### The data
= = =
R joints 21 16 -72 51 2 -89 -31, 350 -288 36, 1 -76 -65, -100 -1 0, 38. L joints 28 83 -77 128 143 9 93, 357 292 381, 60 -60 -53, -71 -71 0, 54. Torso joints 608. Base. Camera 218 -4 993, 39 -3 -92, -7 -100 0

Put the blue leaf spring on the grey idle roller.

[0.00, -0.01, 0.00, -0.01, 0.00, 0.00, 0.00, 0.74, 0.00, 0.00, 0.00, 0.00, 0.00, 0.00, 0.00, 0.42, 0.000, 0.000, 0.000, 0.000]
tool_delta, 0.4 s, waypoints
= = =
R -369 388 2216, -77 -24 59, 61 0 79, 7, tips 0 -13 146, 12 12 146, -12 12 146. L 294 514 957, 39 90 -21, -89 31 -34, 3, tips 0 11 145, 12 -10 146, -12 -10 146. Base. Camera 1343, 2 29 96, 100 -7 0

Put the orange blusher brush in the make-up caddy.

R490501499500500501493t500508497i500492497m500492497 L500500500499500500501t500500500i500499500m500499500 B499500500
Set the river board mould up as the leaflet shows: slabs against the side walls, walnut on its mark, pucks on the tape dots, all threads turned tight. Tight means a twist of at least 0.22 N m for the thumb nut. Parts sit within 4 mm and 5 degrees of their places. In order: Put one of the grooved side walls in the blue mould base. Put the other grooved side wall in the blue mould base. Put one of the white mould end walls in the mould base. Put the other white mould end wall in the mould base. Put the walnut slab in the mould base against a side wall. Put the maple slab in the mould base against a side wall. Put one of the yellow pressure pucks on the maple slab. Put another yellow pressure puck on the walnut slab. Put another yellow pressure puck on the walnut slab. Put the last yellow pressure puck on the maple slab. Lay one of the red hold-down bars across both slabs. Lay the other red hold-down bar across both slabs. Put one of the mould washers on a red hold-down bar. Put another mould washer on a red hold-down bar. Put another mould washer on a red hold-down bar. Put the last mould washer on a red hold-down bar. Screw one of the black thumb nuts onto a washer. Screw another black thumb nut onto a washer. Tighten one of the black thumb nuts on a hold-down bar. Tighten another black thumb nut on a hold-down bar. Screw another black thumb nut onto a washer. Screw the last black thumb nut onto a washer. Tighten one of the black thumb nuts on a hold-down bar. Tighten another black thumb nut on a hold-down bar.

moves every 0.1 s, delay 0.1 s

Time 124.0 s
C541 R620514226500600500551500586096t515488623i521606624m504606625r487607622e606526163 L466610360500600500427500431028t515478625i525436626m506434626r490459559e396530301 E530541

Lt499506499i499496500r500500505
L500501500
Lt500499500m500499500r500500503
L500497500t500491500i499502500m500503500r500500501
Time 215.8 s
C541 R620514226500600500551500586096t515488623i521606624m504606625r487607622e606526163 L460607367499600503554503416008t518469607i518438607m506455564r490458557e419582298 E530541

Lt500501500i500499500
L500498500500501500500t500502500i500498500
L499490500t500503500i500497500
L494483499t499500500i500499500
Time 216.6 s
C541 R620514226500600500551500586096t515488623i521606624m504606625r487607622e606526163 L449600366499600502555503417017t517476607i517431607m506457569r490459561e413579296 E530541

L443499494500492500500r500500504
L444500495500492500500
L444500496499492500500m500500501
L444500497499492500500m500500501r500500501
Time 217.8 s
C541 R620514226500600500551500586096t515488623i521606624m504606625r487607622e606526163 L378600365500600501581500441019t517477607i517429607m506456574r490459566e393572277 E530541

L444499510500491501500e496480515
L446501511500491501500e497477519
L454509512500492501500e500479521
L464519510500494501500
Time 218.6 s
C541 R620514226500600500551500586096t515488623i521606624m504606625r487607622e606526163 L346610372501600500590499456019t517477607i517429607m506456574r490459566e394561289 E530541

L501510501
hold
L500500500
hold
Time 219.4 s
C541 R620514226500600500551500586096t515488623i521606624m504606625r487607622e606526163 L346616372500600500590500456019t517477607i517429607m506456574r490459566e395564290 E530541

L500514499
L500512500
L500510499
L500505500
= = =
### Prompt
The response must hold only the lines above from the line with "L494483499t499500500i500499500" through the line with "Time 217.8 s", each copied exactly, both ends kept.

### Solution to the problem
L494483499t499500500i500499500
Time 216.6 s
C541 R620514226500600500551500586096t515488623i521606624m504606625r487607622e606526163 L449600366499600502555503417017t517476607i517431607m506457569r490459561e413579296 E530541

L443499494500492500500r500500504
L444500495500492500500
L444500496499492500500m500500501
L444500497499492500500m500500501r500500501
Time 217.8 s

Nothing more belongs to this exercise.